Lucinda grimaced in return. "Such déclassé language," she murmured. "I'm not surprised, Yaxley always was a little rough around the edges. I never liked him."
"I've never been thrilled about him myself, especially since he was responsible for our months-long camping trip, and apparently also visited my house after I'd sent my parents away," Hermione said, picking up another biscuit. "But all that's beside the point. Walden said he didn't want to meet with him, but then he was called to the Ministry right after he got that letter. So I know those two things must be connected, but nobody will say anything. Harry has been extremely closed-mouthed, and Kingsley wouldn't even look me in the eye."
If Lucinda was at all shocked that Hermione had mentioned the "savior of the wizarding world" and the sitting Minister for Magic in the same breath by their first names, she didn't show it. "Yaxley was well known for attempting to raise his status as a Dark wizard by any means necessary. He was a Hufflepuff, you know," she added.

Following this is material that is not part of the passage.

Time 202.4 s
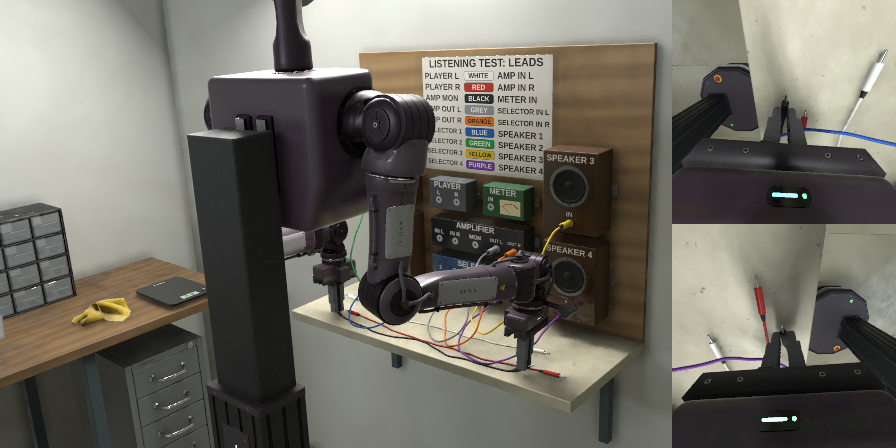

"I didn't know!" Hermione said. "Not many Dark Badgers about."
"Very few of them in my experience. He's Sacred Twenty-Eight, and related to the Blacks, but his family was far from prosperous, so he used his Ministry job as a social-climbing ladder….and not very well." She paused. "I suspect he misses the status he had as an Inner Circle Death Eater, and is attempting to regain it."
"He's not exactly had much chance to do that in Azkaban for the last ten years, but he did just get paroled," Hermione said. "He wasn't on my docket, so I don't know the details of his trial or anything afterward."
"But you did have Herbert on your docket, didn't you?"
"Oh yes, and I apologize again, but I didn't like him, either. He was always looking me up and down in a very unpleasant way. I was glad to see the back of him."
"As was I. It was an arranged marriage, you understand; an alliance, if you will. He wanted an heir and I didn't provide one. And he had an unhealthy interest in our daughter."
"Oh. Yes. I rather—sorry, but I did think he seemed the sort. I didn't like the idea of him being at St. Mungo's but the Healers approved it. Er…what happened to your daughter? I recall an Avery being in Slytherin, a couple of years ahead of me; we were in an extra-credit Runes seminar together."
Lucinda sat her tea cup down. "Lucius assisted me in sending her away to California after she got out of Hogwarts. She's visited here several times and is doing quite well; she married one of those Information Processing wizards in San Francisco."
"Oh, that's a relief," Hermione said. "I'm always glad to hear that someone was able to completely avoid the war. I wish I could have, honestly."
"I'm sorry that you did not," Lucinda said. "But may I add that I and many of the others—and by that I mean wizarding society—are most grateful to you and your friends for your heroism."
Hermione blushed. "It's, er, been a while since I was formally thanked, but you are welcome. It's not as if we gave much forethought to being heroic. I just did what was necessary at the time."
"If you'll forgive me…I think it's possible that is what Walden is doing."